Some carnivorous dinosaurs include: Albertosaurus, Allosaurus, Coelophysis, Compsognathus, Deinonychus, Dilophosaurus, Eoraptor, Giganotosaurus, Megalosaurus, Suchomimus, Tyrannosaurus rex, Unenlagia, Utahraptor. Velociraptor, Yangchuanosaurus, and many others.
Only a few of the known dinosaurs were omnivores (eating both plants and animals). Some examples of omnivores are Ornithomimus and Oviraptor, which ate plants, eggs, insects, etc. Also, most herbivores are "accidental omnivores" because when they eat plants, they accidentally ingest many insects and other small animals.
Gallimimus was a late ornithomimid dinosaur that ate by sieving tiny bits of food (like tiny crustaceans) from mud and waters in streams by using comb-like plates in its mouth.
STUDYING DINOSAURS' DIETS
There are many different ways to study dinosaurs' diets, including looking at:
For more information on the predator/prey relationships between dinosaurs, click here.

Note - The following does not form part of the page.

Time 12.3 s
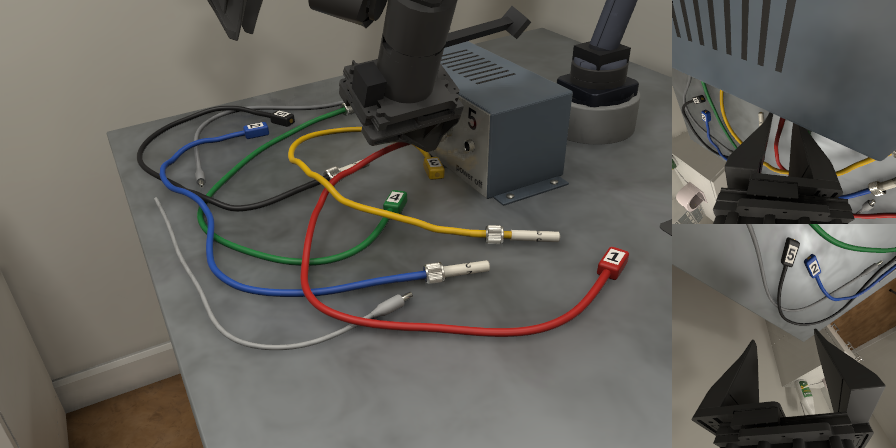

- Fossilized feces - Coprolites help identify dinosaurs' feeding habits. Recently, in Canada, a large coprolite was found that probably came from a T. rex. The coprolite contained crushed bones, indicating that T. rex crushed the bones of its prey and did not simply swallow things whole.
- Fossilized stomach contents - these are very rare to find. Some unusual finds include Baryonyx, whose stomach contained fish scales, and Sinosauropteryx, a bird-like dinosaur which is the only dinosaur whose stomach contained parts of a small, unidentified mammal.
- Teeth - A dinosaur's tooth structure also tells us what type of food the dinosaur ate. Meat eaters need sharp teeth for tearing flesh or strong teeth for crushing animals; plant eaters have teeth that could strip, and sometimes chew, foliage.
- Gastroliths - Gizzard stones (which aided digestion), have been found with some dinosaur fossils. These also yield information about dinosaur diets.
- Girth - Gut size is also an indicator of diet. Large plant eaters need a lot of calories to sustain their mass. In order to get sufficient energy from plant matter, a lot of vegetation must be digested. This requires a large digestion area.